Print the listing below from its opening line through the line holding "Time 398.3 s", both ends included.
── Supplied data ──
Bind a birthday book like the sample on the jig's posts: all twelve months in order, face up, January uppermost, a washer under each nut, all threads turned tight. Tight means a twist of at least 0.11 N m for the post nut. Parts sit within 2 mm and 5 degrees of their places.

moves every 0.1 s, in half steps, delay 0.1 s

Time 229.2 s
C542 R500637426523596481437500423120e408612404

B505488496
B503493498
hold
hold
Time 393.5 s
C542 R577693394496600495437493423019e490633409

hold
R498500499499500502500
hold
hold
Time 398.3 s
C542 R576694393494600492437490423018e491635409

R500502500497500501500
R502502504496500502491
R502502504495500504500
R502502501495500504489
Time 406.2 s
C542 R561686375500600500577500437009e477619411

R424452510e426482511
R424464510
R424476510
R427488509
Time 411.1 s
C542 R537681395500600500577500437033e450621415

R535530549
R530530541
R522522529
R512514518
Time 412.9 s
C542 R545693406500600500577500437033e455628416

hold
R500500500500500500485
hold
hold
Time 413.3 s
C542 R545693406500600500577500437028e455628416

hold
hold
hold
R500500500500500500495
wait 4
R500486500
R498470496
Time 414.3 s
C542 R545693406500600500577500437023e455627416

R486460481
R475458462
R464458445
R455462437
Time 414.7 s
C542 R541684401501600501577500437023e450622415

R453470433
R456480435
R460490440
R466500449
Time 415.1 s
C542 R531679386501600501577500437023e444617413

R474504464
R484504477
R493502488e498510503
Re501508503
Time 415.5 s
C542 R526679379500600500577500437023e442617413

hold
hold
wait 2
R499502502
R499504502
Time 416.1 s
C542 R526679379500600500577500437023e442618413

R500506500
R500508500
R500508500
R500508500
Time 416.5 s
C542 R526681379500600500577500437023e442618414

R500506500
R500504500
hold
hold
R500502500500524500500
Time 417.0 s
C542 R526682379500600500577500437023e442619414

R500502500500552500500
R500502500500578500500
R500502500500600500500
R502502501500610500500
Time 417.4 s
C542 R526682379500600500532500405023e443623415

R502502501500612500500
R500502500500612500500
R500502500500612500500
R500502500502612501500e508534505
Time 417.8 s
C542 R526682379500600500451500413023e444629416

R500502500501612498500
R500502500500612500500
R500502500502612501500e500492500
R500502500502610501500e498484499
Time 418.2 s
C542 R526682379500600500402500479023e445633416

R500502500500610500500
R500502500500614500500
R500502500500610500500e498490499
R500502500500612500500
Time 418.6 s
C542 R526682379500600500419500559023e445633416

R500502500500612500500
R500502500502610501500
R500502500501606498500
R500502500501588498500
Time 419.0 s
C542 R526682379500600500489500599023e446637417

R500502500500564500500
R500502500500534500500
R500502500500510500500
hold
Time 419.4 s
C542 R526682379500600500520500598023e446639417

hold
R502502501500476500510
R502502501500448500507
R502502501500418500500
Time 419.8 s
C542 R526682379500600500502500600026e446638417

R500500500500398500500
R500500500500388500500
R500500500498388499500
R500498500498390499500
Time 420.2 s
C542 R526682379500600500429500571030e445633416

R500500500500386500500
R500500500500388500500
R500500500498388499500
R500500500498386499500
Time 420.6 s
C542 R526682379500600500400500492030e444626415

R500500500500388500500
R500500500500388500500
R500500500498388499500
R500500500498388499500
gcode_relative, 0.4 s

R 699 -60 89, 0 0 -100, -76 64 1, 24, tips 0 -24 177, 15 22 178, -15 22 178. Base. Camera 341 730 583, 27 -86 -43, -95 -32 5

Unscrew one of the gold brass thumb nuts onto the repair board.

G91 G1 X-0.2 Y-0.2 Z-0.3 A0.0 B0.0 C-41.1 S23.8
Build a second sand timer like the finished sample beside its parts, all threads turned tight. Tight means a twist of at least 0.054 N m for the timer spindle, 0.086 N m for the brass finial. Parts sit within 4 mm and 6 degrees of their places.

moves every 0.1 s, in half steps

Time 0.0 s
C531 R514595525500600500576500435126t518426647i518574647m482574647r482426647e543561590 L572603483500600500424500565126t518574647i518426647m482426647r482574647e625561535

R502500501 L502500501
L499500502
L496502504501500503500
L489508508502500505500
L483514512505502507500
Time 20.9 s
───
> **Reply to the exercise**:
Bind a birthday book like the sample on the jig's posts: all twelve months in order, face up, January uppermost, a washer under each nut, all threads turned tight. Tight means a twist of at least 0.11 N m for the post nut. Parts sit within 2 mm and 5 degrees of their places.

moves every 0.1 s, in half steps, delay 0.1 s

Time 229.2 s
C542 R500637426523596481437500423120e408612404

B505488496
B503493498
hold
hold
Time 393.5 s
C542 R577693394496600495437493423019e490633409

hold
R498500499499500502500
hold
hold
Time 398.3 s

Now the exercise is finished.